アイリスは無言で近づき、ゼノスの机の上に一唱の温かい飲み物(計算された配合のハーブティー)を置いた。


「……何だ。魔力の中和薬なら不要だ。あれは効かん」


「いいえ。これは単なる血行促進とリラックス効果のあるお茶です。閣下、診断の結果をご報告します。あなたの不眠の原因は、魔力暴走などではありません。単なる『自律神経の失調』、つまり働きすぎによる脳のオーバーヒートです」


「……何だと?」


アイリスはゼノスの背後に回り、彼の硬く強張った肩に手を置こうとして——契約を思い出し、指先を止めた。


「閣下は1日平均18時間執務を行い、さらに深夜の哨戒に出ている。脳が『戦闘モード』から切り替わる暇がありません。魔力は精神状態に左右されるエネルギー体です。あなたが『休めない』と思い込んでいるから、魔力が暴走したように荒れているだけ。……このままだと、あなたは魔物に殺される前に、事務作業のストレスで自滅します」


「……馬鹿な。俺は平気だ」


「平気ではありません。あなたの判断ミス一つで、領民が何人死ぬか計算したことがありますか? 休息は義務です。……今すぐ、この書類の半分を私に回してください。そしてあなたは、15分間だけ目を閉じること。これは『妻』としてではなく、『経営コンサルタント』としての命令です」


アイリスの理詰めの攻勢に、さすがの「黒狼」も毒気を抜かれたように息を吐いた。


アイリスが鮮やかな手つきで書類を仕分け、処理していく羽ペンの音だけが室内に響く。


隣のソファで目を閉じたゼノスは、数分もしないうちに、ここ数年で最も深い眠りに落ちていた。

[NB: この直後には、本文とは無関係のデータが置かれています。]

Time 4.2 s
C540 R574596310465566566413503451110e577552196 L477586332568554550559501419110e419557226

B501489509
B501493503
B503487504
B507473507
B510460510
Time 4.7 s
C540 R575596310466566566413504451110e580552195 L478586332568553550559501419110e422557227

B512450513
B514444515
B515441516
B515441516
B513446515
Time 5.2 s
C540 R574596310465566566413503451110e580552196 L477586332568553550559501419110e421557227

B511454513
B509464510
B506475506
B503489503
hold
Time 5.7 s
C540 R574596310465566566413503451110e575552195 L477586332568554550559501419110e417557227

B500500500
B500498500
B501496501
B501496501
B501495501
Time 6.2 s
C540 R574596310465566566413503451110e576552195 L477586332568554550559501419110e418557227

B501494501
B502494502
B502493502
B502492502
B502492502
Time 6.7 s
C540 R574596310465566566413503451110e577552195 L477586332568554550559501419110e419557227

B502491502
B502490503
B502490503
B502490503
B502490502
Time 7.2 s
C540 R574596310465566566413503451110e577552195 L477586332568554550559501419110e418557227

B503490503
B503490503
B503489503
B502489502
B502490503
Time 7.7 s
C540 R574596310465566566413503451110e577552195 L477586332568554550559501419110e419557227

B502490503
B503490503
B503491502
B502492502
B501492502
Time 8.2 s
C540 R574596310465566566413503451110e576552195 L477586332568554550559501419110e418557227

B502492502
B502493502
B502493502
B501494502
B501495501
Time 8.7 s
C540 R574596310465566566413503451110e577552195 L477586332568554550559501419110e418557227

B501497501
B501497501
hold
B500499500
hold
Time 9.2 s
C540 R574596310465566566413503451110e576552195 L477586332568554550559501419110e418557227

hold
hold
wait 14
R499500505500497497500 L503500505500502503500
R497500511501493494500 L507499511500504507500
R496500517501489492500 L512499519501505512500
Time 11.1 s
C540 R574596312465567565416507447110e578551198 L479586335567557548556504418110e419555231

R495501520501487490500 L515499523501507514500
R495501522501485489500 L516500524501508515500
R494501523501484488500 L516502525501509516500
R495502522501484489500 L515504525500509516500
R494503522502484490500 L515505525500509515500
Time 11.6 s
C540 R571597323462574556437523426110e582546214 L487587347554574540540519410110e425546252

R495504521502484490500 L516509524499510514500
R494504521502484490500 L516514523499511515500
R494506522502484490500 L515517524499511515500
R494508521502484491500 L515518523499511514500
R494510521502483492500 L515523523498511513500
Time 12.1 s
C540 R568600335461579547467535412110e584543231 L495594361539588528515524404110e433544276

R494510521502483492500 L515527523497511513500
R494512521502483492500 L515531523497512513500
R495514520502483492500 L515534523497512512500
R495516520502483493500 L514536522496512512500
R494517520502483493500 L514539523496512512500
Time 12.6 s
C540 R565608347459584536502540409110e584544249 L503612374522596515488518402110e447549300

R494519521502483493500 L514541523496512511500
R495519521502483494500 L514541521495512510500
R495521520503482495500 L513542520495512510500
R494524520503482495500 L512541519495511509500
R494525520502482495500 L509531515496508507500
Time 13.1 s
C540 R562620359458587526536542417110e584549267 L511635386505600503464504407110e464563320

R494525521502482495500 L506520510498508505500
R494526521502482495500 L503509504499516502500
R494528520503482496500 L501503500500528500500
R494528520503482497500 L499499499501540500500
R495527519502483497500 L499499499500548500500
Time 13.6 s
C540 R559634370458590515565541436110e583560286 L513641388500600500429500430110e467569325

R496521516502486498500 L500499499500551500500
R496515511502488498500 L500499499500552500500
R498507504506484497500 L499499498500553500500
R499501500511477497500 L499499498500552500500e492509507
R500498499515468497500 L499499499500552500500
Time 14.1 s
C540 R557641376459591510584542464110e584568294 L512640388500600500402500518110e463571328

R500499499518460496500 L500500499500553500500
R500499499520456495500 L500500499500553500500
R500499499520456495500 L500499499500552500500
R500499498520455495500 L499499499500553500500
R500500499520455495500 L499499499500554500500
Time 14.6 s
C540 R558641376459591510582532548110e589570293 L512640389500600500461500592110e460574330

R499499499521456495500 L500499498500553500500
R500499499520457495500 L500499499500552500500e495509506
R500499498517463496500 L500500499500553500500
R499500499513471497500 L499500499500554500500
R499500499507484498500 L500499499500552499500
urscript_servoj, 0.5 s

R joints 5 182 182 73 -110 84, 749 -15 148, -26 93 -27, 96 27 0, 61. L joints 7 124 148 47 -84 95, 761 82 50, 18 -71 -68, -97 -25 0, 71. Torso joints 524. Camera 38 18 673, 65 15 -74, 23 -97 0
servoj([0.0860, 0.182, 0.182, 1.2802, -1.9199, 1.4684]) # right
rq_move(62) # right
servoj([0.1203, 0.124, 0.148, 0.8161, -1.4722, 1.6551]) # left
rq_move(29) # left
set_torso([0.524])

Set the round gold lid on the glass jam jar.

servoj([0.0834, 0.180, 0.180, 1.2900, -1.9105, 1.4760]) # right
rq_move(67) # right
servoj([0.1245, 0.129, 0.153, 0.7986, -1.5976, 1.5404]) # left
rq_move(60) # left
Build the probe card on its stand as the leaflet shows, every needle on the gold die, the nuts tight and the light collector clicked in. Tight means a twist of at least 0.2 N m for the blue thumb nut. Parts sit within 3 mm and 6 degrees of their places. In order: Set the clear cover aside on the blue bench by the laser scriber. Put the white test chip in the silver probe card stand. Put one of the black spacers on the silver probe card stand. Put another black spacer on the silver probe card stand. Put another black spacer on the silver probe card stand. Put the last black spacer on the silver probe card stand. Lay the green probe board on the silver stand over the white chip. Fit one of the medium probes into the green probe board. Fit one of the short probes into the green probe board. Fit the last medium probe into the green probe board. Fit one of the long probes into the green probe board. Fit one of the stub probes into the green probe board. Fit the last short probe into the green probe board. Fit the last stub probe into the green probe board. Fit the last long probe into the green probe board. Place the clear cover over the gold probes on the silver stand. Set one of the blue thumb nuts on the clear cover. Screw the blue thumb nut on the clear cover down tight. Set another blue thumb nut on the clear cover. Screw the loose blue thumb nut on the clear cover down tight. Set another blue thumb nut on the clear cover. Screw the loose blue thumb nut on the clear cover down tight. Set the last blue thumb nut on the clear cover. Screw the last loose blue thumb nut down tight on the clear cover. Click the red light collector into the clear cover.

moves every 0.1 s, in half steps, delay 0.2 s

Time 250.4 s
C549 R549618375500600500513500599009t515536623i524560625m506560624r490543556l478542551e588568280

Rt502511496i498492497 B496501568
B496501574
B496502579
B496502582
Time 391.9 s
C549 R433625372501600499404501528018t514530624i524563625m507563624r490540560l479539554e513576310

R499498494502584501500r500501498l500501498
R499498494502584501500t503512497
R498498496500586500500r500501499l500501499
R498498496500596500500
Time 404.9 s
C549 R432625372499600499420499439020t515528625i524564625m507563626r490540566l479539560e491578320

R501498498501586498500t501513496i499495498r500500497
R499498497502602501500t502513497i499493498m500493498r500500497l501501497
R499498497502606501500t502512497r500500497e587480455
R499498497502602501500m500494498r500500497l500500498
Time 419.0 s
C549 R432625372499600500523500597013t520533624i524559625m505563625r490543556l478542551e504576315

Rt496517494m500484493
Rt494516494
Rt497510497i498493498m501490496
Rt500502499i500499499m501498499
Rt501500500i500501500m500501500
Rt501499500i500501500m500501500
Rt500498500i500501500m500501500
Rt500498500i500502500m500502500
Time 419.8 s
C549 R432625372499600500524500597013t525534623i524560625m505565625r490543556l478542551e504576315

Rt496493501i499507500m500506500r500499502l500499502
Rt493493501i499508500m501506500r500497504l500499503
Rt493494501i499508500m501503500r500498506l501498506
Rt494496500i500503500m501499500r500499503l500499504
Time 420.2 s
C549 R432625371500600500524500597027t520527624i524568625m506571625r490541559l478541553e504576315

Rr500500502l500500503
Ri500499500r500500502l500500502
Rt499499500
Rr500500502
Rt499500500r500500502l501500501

「……全く。筋肉ばかり鍛えて、脳のメンテナンスを怠るなんて。計算外に手がかかる雇用主だわ」


アイリスは毒づきながらも、眠るゼノスの横顔を盗み見る。


鉄仮面の裏側に隠された、あまりにも不器用な献身。


それを「数字」以外で理解してしまったことに、アイリスはわずかな胸のざわつきを覚える。


「……これも業務の一環。あくまで、効率的な領地運営のためなんだから」


彼女は自分に言い聞かせ、夜が更けるまで、止まることなくペンを動かし続けた。